Youji picked his bundle and followed it. Unlike almost everyone else on the street, the bundle and the man inside it were heading away from Shinjuku Station. Youji wasn't surprised; no one actually lived in this part of Shinjuku unless they lived in a hotel or above their shop. Every city had parts like this, a place where everyone seemed to come, but not one where they actually stayed.

Youji's mark seemed to be staying. He headed towards one of the large tourist hotels a few streets away from the station. He didn't stop at the front doors; he kept on going and turned the corner around the side of the hotel towards the back entrance. Youji rubbed his hands together for warmth one more time, jammed them deep into his pockets, and followed.

Someone hit him. Not someone, he knew exactly who it was. It was a bad punch, landing on the side of his head just in front of his ear, but he was going to have the good grace to fall over. He crumpled, pulling his hands out of his pockets in time to stop himself from hitting the snow too hard, down on his hands and knees and staring at the pair of scuffed, uninteresting shoes for a few seconds before his hands got so numb he decided to pull them out of the snow and straighten up before he got frostbite.

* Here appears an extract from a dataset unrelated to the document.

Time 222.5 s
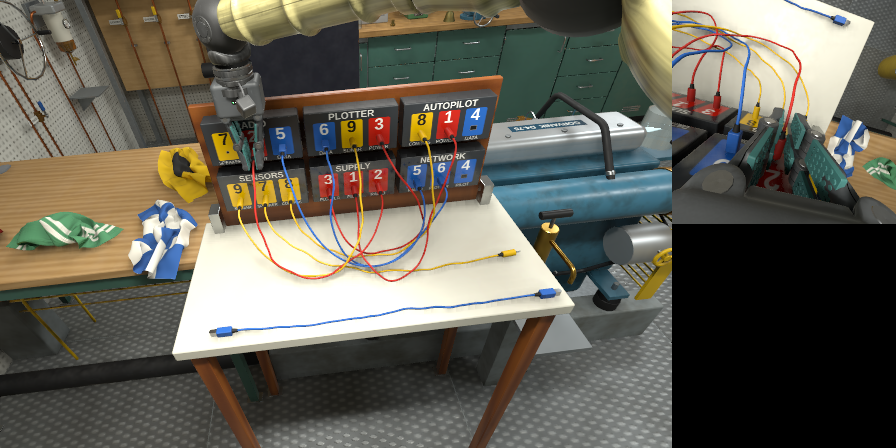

He stayed down, unthreatening, and looked up at the man who had hit him. The dim light and the bulk added by the winter clothes might have made him more intimidating to someone else, but to Youji he just looked scared.

"Who are you?" the man demanded.

"Most people don't have to hit me before they ask that," Youji responded. "How about I hit you then ask the same question?"

The man took half a step back and raised his fist. He'd probably do a better job of the next punch, so Youji didn't give him the chance. He pushed himself to his feet and smiled.

"Actually," he continued, "I'm not going to bother hitting you or asking you who you are. I know that already. You're Daisuke Sakai, a junior detective in the Tokyo Met who's never cracked a major case. No wife, no children, no family in the city. But a week ago you were involved in the death of a young cop who worked protecting the Prime Minister. You two had never met before, but you did have one thing in common: as well as being Tokyo's finest, you both report to an organisation that calls itself Kritiker."

Sakai had spent the entire explanation looking as though he didn't know whether to make Youji shut up or let him keep talking, but when he heard the last word he seized Youji by the collar of his brown overcoat and spun him around. He slammed him hard against the wall, and Youji was grateful that his extra layers took most of the blow.

"How do you know that name?" He demanded.

Youji managed to keep his smile. "Wrong answer. What you should have said was 'what's Kritiker?' Didn't they tell you that?"

This earned him another shove against the wall. "Who are you? How do you know that?"

Youji grinned. "My name's Youji Kudou. I'm the guy Kritiker sent after you."